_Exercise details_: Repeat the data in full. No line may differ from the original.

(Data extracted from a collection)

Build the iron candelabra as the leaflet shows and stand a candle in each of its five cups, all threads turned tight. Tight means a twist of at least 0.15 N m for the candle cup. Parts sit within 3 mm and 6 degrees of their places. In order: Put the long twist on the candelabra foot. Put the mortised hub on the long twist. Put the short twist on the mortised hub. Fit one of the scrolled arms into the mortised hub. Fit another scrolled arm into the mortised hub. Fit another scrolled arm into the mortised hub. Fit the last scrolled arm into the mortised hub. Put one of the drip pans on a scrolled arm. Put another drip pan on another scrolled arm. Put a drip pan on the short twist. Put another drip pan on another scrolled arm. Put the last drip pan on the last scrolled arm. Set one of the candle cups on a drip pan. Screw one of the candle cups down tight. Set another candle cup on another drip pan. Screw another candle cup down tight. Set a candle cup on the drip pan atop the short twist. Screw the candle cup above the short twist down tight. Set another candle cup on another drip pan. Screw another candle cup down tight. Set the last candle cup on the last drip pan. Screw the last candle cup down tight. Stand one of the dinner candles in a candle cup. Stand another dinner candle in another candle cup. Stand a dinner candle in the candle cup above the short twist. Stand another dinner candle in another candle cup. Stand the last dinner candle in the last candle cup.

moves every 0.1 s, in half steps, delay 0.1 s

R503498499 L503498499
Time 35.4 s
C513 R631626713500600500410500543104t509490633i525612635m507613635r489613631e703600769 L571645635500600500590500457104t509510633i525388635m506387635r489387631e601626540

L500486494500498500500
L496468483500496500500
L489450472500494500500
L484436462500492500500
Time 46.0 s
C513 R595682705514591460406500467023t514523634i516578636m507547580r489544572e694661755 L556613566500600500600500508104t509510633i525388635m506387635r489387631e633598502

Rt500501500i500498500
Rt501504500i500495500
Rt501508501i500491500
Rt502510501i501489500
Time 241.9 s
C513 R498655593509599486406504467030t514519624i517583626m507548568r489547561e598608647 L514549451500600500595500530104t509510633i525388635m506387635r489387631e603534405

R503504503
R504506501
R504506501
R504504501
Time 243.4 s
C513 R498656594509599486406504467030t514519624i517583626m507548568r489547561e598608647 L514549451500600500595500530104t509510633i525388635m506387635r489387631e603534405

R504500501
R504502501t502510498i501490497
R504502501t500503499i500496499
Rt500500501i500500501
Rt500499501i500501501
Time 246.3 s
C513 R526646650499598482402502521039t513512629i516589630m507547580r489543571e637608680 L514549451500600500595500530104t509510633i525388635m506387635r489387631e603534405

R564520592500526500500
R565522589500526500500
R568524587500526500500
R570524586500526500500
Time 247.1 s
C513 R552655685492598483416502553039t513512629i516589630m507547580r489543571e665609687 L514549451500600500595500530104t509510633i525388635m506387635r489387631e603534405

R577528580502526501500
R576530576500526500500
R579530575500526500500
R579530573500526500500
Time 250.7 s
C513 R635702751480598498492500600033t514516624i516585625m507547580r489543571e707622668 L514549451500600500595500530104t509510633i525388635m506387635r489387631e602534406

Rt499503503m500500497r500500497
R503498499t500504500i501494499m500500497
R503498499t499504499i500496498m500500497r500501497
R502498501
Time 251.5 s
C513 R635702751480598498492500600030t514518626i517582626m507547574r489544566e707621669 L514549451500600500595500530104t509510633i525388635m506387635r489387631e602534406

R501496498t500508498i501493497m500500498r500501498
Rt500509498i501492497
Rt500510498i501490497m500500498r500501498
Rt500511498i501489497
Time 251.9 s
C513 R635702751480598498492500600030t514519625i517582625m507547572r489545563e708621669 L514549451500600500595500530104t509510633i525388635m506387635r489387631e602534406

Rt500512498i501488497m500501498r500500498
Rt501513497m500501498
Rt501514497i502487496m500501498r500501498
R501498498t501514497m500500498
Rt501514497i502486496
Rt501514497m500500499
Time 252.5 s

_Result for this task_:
Build the iron candelabra as the leaflet shows and stand a candle in each of its five cups, all threads turned tight. Tight means a twist of at least 0.15 N m for the candle cup. Parts sit within 3 mm and 6 degrees of their places. In order: Put the long twist on the candelabra foot. Put the mortised hub on the long twist. Put the short twist on the mortised hub. Fit one of the scrolled arms into the mortised hub. Fit another scrolled arm into the mortised hub. Fit another scrolled arm into the mortised hub. Fit the last scrolled arm into the mortised hub. Put one of the drip pans on a scrolled arm. Put another drip pan on another scrolled arm. Put a drip pan on the short twist. Put another drip pan on another scrolled arm. Put the last drip pan on the last scrolled arm. Set one of the candle cups on a drip pan. Screw one of the candle cups down tight. Set another candle cup on another drip pan. Screw another candle cup down tight. Set a candle cup on the drip pan atop the short twist. Screw the candle cup above the short twist down tight. Set another candle cup on another drip pan. Screw another candle cup down tight. Set the last candle cup on the last drip pan. Screw the last candle cup down tight. Stand one of the dinner candles in a candle cup. Stand another dinner candle in another candle cup. Stand a dinner candle in the candle cup above the short twist. Stand another dinner candle in another candle cup. Stand the last dinner candle in the last candle cup.

moves every 0.1 s, in half steps, delay 0.1 s

R503498499 L503498499
Time 35.4 s
C513 R631626713500600500410500543104t509490633i525612635m507613635r489613631e703600769 L571645635500600500590500457104t509510633i525388635m506387635r489387631e601626540

L500486494500498500500
L496468483500496500500
L489450472500494500500
L484436462500492500500
Time 46.0 s
C513 R595682705514591460406500467023t514523634i516578636m507547580r489544572e694661755 L556613566500600500600500508104t509510633i525388635m506387635r489387631e633598502

Rt500501500i500498500
Rt501504500i500495500
Rt501508501i500491500
Rt502510501i501489500
Time 241.9 s
C513 R498655593509599486406504467030t514519624i517583626m507548568r489547561e598608647 L514549451500600500595500530104t509510633i525388635m506387635r489387631e603534405

R503504503
R504506501
R504506501
R504504501
Time 243.4 s
C513 R498656594509599486406504467030t514519624i517583626m507548568r489547561e598608647 L514549451500600500595500530104t509510633i525388635m506387635r489387631e603534405

R504500501
R504502501t502510498i501490497
R504502501t500503499i500496499
Rt500500501i500500501
Rt500499501i500501501
Time 246.3 s
C513 R526646650499598482402502521039t513512629i516589630m507547580r489543571e637608680 L514549451500600500595500530104t509510633i525388635m506387635r489387631e603534405

R564520592500526500500
R565522589500526500500
R568524587500526500500
R570524586500526500500
Time 247.1 s
C513 R552655685492598483416502553039t513512629i516589630m507547580r489543571e665609687 L514549451500600500595500530104t509510633i525388635m506387635r489387631e603534405

R577528580502526501500
R576530576500526500500
R579530575500526500500
R579530573500526500500
Time 250.7 s
C513 R635702751480598498492500600033t514516624i516585625m507547580r489543571e707622668 L514549451500600500595500530104t509510633i525388635m506387635r489387631e602534406

Rt499503503m500500497r500500497
R503498499t500504500i501494499m500500497
R503498499t499504499i500496498m500500497r500501497
R502498501
Time 251.5 s
C513 R635702751480598498492500600030t514518626i517582626m507547574r489544566e707621669 L514549451500600500595500530104t509510633i525388635m506387635r489387631e602534406

R501496498t500508498i501493497m500500498r500501498
Rt500509498i501492497
Rt500510498i501490497m500500498r500501498
Rt500511498i501489497
Time 251.9 s
C513 R635702751480598498492500600030t514519625i517582625m507547572r489545563e708621669 L514549451500600500595500530104t509510633i525388635m506387635r489387631e602534406

Rt500512498i501488497m500501498r500500498
Rt501513497m500501498
Rt501514497i502487496m500501498r500501498
R501498498t501514497m500500498
Rt501514497i502486496
Rt501514497m500500499
Time 252.5 s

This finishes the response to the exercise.